Rasファミリー蛋白質Ralの活生化を生きた細胞内で観察し、その機能を解明する

Research Project

Project/Area Number	14770098
Research Category	Grant-in-Aid for Young Scientists (B)
Allocation Type	Single-year Grants
Research Field	Experimental pathology
Research Institution	Osaka University
Principal Investigator	大場雄介大阪大学, 微生物病研究所, 助手 (30333503)
Project Period (FY)	2002 – 2003
Project Status	Completed (Fiscal Year 2003)

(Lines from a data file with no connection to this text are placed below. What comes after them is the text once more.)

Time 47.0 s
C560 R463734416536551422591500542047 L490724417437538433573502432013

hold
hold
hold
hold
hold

Budget Amount *help	¥3,900,000 (Direct Cost: ¥3,900,000) Fiscal Year 2003: ¥1,500,000 (Direct Cost: ¥1,500,000) Fiscal Year 2002: ¥2,400,000 (Direct Cost: ¥2,400,000)

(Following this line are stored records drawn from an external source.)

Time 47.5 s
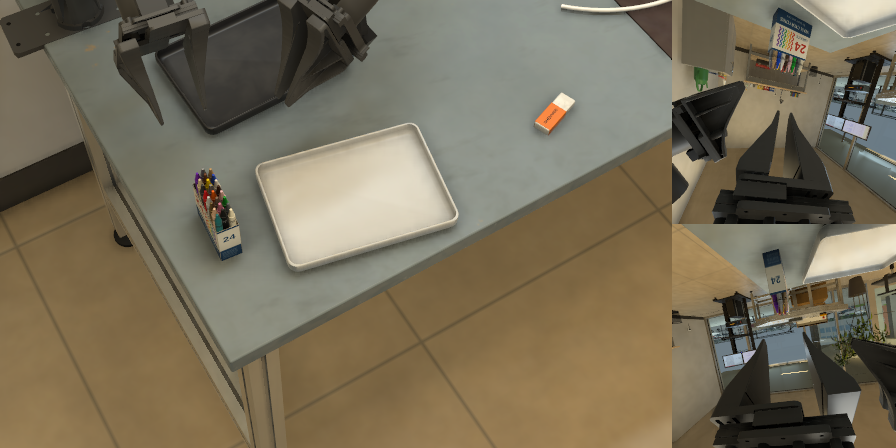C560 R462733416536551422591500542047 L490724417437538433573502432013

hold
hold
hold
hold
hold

Keywords	GFP / FRET / Ras / EGF / lamellipodia / Ral / 生細胞
Research Abstract	RalはRasファミリーGたんぱく質の一つで、Rasにより活性化される。最近、エンドサイトーシス、エキソサイトーシス、フィロポディアの形成に対するRalの関与が示唆されつつあるものの、詳細な分子機序は未知の点が多い。そこで生きた細胞内でRal活性化の時空間的な制御機構の解析を通じて、Ralの生理的機能を知るために、蛍光共鳴エネルギー移動(FRET)の原理を利用したモニター分子を作製し解析した。モニター分子の構造はYFP、RalA、RalBP、CFP及び膜局在化配列からなる。この分子を発現する293T細胞可溶化液のFRET効率を蛍光分光光度計で測定したところ、GTP結合率とFRET効率が正の相関を示した。従って作製したモニター分子はRalの活性化をFRET効率の上昇として検出できることが確認できた。次にCOS1細胞において上皮細胞増殖因子(EGF)依存性のRalの活性化を多重蛍光タイムラプス顕微鏡で観察し、FRET効率を画像化して解析したところ、EGFによって生じる葉状仮足に限局してRalが活性化していた。この結果はRalの活生化に関し初めて得られた時空間情報である。さらに、EGF刺激によるRal活性化の機構を詳細に検討した。Rasの優勢劣性型変異体を発現した細胞では、Ralの活性化が抑制されていることから、EGF依存性のRal活性化にはRasの活性化を必要とすることが確認された。しかし、Rasの活性化は葉状仮足で高いが、必ずしも葉状仮足に限局するわけではないので、葉状仮足の形成もまたRalの活性化に必要であることが示唆された。実際、優勢劣性型変異体のRacを導入して、EGF依存性葉状仮足形成を阻害すると、Ralの活性化は阻害された。すなわち、増殖因子依存性Ralの活性化は複数の経路によって制御されていることが明らかとなった。